Assessment processes in these scenarios involve exploring the client’s understanding of their condition, their social support systems, and their readiness for treatment. As seen with Mark, open questions about past sexual experiences and current emotional state help the practitioner gauge the client's level of Acceptance and identify potential barriers to treatment adherence. The social worker also assesses environmental factors, such as the client’s relationship with the partner who transmitted the virus, which impacts their emotional well-being and decision-making.

Interventions focus on psychoeducation, emotional support, and the establishment of short- and long-term goals. Mark’s initial shock and feelings of despair are addressed through empathetic listening and validation. The social worker guides him towards understanding HIV as a manageable condition, emphasizing that it is not a death sentence. This approach aligns with a strengths-based perspective, focusing on the client’s resilience and potential for recovery.

Crucially, the importance of medical treatment adherence is highlighted early in the intervention. The social worker educates Mark about the significance of starting antiretroviral therapy (ART) and supports linking him to outside medical services. Referrals to support groups provide peer-based encouragement and reduce feelings of isolation, which are common among newly diagnosed individuals. Ongoing follow-up appointments are essential, ensuring continued emotional support and monitoring of adherence to treatment plans.

Additionally, empowering clients to anticipate a future beyond their diagnosis fosters hope and motivation. Mark’s reflection about his future and his willingness to seek help illustrate the importance of goal-setting in recovery. Facilitating discussions that focus on personal aspirations helps clients reconnect with their sense of purpose despite adversity. This aligns with concepts of hope theory, which emphasizes the role of future-oriented thinking in psychological resilience.

The case also demonstrates the importance of cultural competence and individualized care. Mark’s relationship with an older woman raises questions about age-related power dynamics and informed consent, which are important considerations in practice. Respectful inquiry into his feelings about the relationship and potential conflicts helps ensure that interventions are culturally sensitive and client-centered.

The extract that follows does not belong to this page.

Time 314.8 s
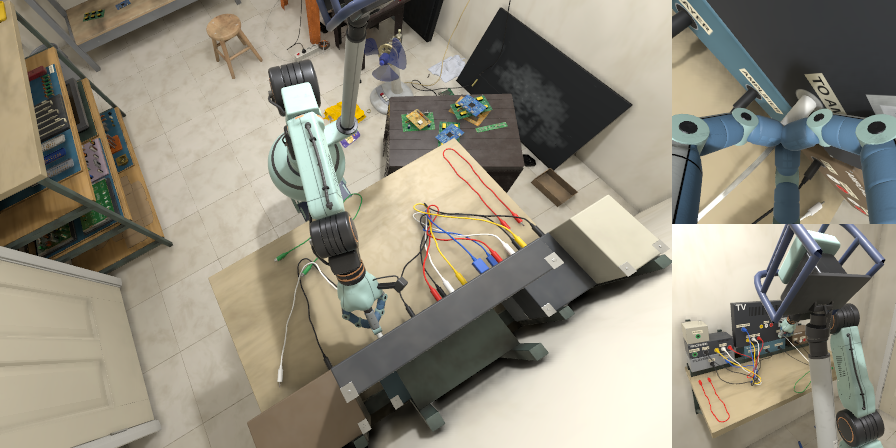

In conclusion, the case of Mark Lewis illuminates the vital role of social workers in managing complex emotional responses to HIV diagnosis among young adults. Through ethical, empathetic, and client-centered practices—encompassing assessment, intervention, referral, and follow-up—social workers can significantly influence recovery and quality of life. Addressing both medical and psychological aspects simultaneously promotes holistic healing and resilience, empowering clients like Mark to embrace their future with hope and strength.

References

  • National Association of Social Workers. (2017). Code of Ethics of the National Association of Social Workers.
  • CDC. (2021). HIV Treatment as Prevention (TasP).
  • UNAIDS. (2020). Global AIDS Update 2020.
  • Fisher, C., & Labonte, R. (2017). Health Promotion and Prevention in Social Work Practice.
  • Ryan, G. W., & Bernard, H. R. (2003). Analyzing Qualitative Data. Handbook of Mixed Methods in Social & Behavioral Research.
  • Sharma, M., & Mohr, D. C. (2018). Behavioral Interventions to Improve ART Adherence. Current HIV/AIDS Reports.
  • HIV/AIDS Bureau. (2016). Psychosocial support services for people living with HIV/AIDS.
  • Russell, S., et al. (2019). Emotional Responses and Coping Strategies among Newly Diagnosed HIV Patients. Journal of Mental Health Counseling.
  • Reid, D. et al. (2020). Cultural Competence in HIV Care. American Journal of Public Health.
  • Gielen, A. C., et al. (2009). Promoting adherence to antiretroviral therapy through social support. Health Education & Behavior.